NO ONE HAS A MONOPOLY ON THE DEFINITION OF A MONOPOLY.

- DAMON ROOT

Google Is Big. Is That Bad?

"THIS VICTORY AGAINST Google is an historic win for the American people." So declared U.S. Attorney General Merrick Garland in response to District Judge Amit Mehta's August 5, 2024, ruling in United States v. Google, which found the tech giant guilty of amassing and wielding illegal monopoly power over the online search market.

What Garland left unsaid was that the ruling was also a win for his boss, President Joe Biden, and for his boss's predecessor, former President Donald Trump. That's because the federal case against Google did not originate with the Biden Justice Department; it originated with the Trump Justice Department. "Two decades ago, Google became the darling of Silicon Valley as a scrappy startup with an innovative way to search the emerging internet," the Trump administration argued in its original 2020 lawsuit. "That Google is long gone. The Google of today is a monopoly gatekeeper for the internet." In an increasingly polarized political climate, the Google ruling was hailed as a rare triumph for bipartisanship. At last, the thinking went, the two parties can finally agree on something.

Yet the ruling was not uniformly celebrated among legal and policy experts. Mehta's judgment "may not hold up on appeal," argued Alden Abbott, former general counsel at the Federal Trade Commission.
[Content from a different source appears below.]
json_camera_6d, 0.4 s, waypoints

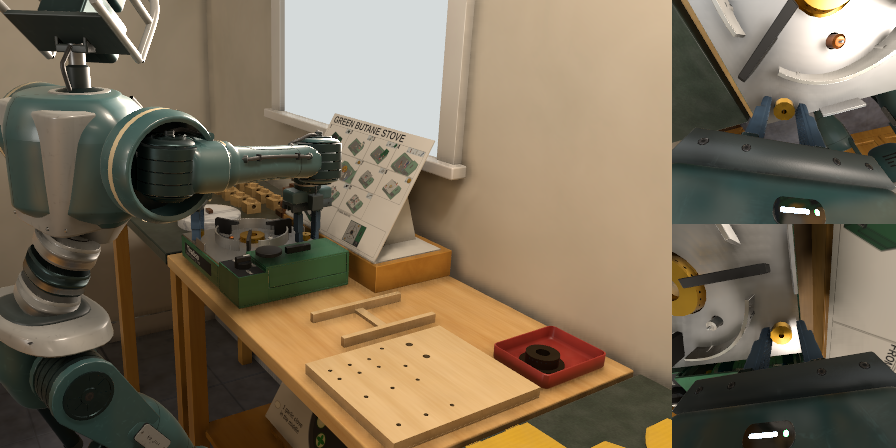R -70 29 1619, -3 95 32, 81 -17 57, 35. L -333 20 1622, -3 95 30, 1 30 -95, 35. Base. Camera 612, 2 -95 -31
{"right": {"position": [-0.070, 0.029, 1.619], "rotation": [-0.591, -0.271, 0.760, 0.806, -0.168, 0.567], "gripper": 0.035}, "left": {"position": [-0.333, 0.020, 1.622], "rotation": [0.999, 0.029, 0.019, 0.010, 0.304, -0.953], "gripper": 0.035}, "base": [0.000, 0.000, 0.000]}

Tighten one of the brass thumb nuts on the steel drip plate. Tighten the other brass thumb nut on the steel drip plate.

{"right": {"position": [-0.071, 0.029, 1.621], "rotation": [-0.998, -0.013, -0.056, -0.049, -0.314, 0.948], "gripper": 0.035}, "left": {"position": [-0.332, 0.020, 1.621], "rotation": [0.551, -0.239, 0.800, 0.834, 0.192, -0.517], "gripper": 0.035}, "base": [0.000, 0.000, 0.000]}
Instead of harming consumers, Abbott wrote, Google's search engine "likely raised consumer welfare, which the Supreme Court has deemed the overarching goal of antitrust enforcement." Nor did the ruling give much weight to consumer choice, effectively ignoring the actions of the many consumers who have opted to use Google search precisely because they view it as the best product around.